R型铁氧体BaFe4-xTi2+xO11的化学组态以及磁性行为的研究

本文通过传统的固相反应法制备了R型六角铁氧体BaFe_4-xTi_2+xO₁₁ (x= 0, 0.25, 0.5, 0.75, 1), 并且对它的原子价态以及磁性行为进行了研究. X 射线光电子能谱(XPS)结果显示了随着掺杂含量的增加, 体系中Fe³⁺离子逐渐减少而Fe²⁺离子逐渐增加. 由于具有非对称结构的阻挫晶格中存在各种关联作用的竞争, 使得BaFe_4-xTi_2+xO₁₁体系表现出了复杂的磁有序行为, 在T₁～250 K和T₂～83 K两处存在磁转变. 对这一系列掺杂样品, 在相变温度T₁之上表现顺磁行为, 而在相变温度T₂前后的磁化强度都表现出低场下随磁场的增加快速增加, 高场下则线性变化且在5×10⁴ Oe时还未达到饱和的行为, 表明这一系列掺杂样品是典型的倾斜反铁磁态(canted antiferromagnetic) 或者亚铁磁态.

Magnetic property and electronic structure of BaFe4-xTi2+xO11

In this paper, polycrystalline BaFe_4-xTi_2+xO₁₁ (x=0, 0.25, 0.5, 0.75, 1) samples have been synthesized by the conventional solid-state reaction method. X-ray diffraction (XRD) patterns of all the samples show that the diffraction peaks correspond to that of an R-type hexagonal ferrite structure, and no trace of second phase is detected. Measurement of X-ray photoelectron spectroscopy (XPS) reveals that most of the Fe ions in BaFe₄Ti₂O₁₁ are trivalent and the fitting of two peaks in Fe 2p spectrum corresponding to different Fe ion sites, while the amount of Fe²⁺ ions increases with the increase of Ti ions in BaFe_4-xTi_2+xO₁₁. The spectroscopy of Ti ions confirms that the valence of Ti in BaFe_4-xTi_2+xO₁₁ are tetravalent.
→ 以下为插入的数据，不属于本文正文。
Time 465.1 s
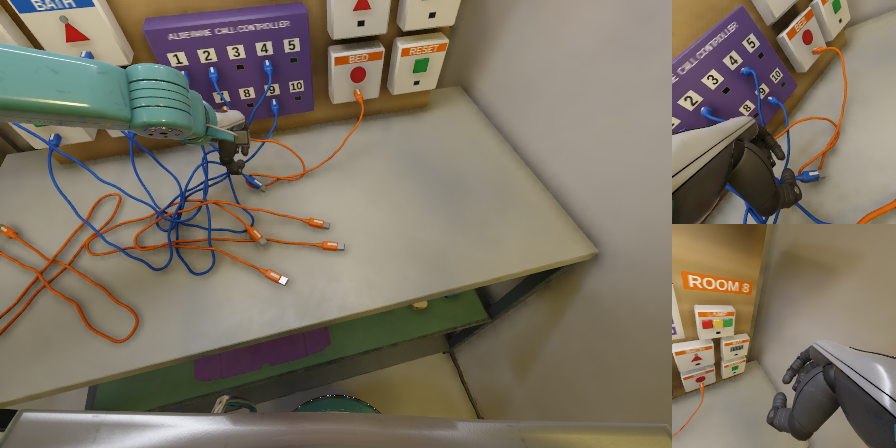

Magnetic susceptibility of BaFe_4-xTi_2+xO₁₁ (x= 0, 0.25, 0.5, 0.75, 1) reveals two magnetic transitions at T₁～250 K and T₂～83 K, which indicate a complex magnetic order driven by competing interactions on a frustrated lattice with a noncentrosymmetric structure. For all the samples, the magnetic susceptibility obeys Curie-Weiss law above T₁, and M-H curves exhibit a linear variation with magnetic field in this temperature range, which is consistent with the paramagnetic behavior. A decrease of the effective magnetic moment is due to the increase of Fe²⁺ ions with the increase of Ti content in BaFe_4-xTi_2+xO₁₁. Below T₁, the magnetization curve as a function of temperature (M-T) and the magnetization versus magnetic field (M-H) at different temperatures imply its characteristic of a typical canted antiferromagnetic or ferrimagnetic state. Meanwhile, the transition temperature T₂ drops gradually with the increase in Ti content, which might be related to the change of occupying of Fe ions in the kagome layers.